Venti di guerra, speranze di pace

Non so come sarà la situazione in estremo oriente quando queste considerazioni verranno pubblicate perché, da giorni, i telegiornali sottolineano continuamente il rischio di un conflitto fra gli Stati Uniti e la Corea del Nord.

La mia generazione – per intenderci, quella nata dopo la seconda guerra mondiale del 1940-45 – ha vissuto di settant’anni di tranquillità, almeno per quanto concerne la non partecipazione a conflitti e, pur con tutte le difficoltà quotidiane che possono averla assillata, ha potuto vivere costruendosi certezze.

Oggi, è vero, le ultime generazioni stanno vivendo un periodo in cui sta scemando la speranza.

Ma il guaio peggiore sarebbe offrire loro scenari apocalittici che richiedono, poi, lunghi periodi di ricostruzione.
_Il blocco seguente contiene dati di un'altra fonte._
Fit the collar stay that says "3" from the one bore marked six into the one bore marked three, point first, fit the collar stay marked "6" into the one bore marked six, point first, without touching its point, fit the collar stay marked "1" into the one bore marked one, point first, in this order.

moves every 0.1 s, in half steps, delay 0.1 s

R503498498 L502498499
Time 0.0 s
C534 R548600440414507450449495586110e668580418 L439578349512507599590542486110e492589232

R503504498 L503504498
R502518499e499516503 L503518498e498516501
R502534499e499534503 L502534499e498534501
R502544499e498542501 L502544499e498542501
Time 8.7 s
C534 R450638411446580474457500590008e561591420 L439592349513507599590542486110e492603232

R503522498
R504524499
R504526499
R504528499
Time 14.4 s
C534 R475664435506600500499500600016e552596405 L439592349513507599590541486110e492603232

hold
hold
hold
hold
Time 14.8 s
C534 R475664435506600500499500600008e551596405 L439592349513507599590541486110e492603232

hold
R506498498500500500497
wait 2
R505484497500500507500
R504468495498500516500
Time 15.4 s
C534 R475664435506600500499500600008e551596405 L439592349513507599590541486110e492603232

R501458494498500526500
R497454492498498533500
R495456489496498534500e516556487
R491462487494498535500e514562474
E’ dell’11 aprile 1963, cinquantaquattro anni fa, l’enciclica “Pacem in terris” di Papa Giovanni. Fu pensata e scritta dopo la terribile crisi dei missili sovietici installati a Cuba e accerchiati dalle navi statunitensi. Nell’impero sovietico comandava Kruscev e gli Stati Uniti d’America erano governati da John Kennedy. Un radiomessaggio di Giovanni XXIII, che poneva i “grandi” della terra davanti alle loro responsabilità, fu alla base di decisioni che permisero di iniziare una nuova era in cui la pace – fondata sui diritti e i doveri delle persone – diventava il primo e più importante imperativo per tutta l’umanità.  

Negli ultimi tempi hanno registrato pericolosi cedimenti alcuni valori fondamentali, sia individuali che sociali, che stano mettendo a rischio la sopravvivenza di molti.

Alla vigilia di una Pasqua che attende la speranza di riprendere il cammino quotidiano, con la gioia di chi ha ritrovato fiducia e certezza nel Cristo risorto, occorre riscoprire l’impegno per la pace che affonda le radici in ciascuno di noi per contribuire alla costruzione della collettività.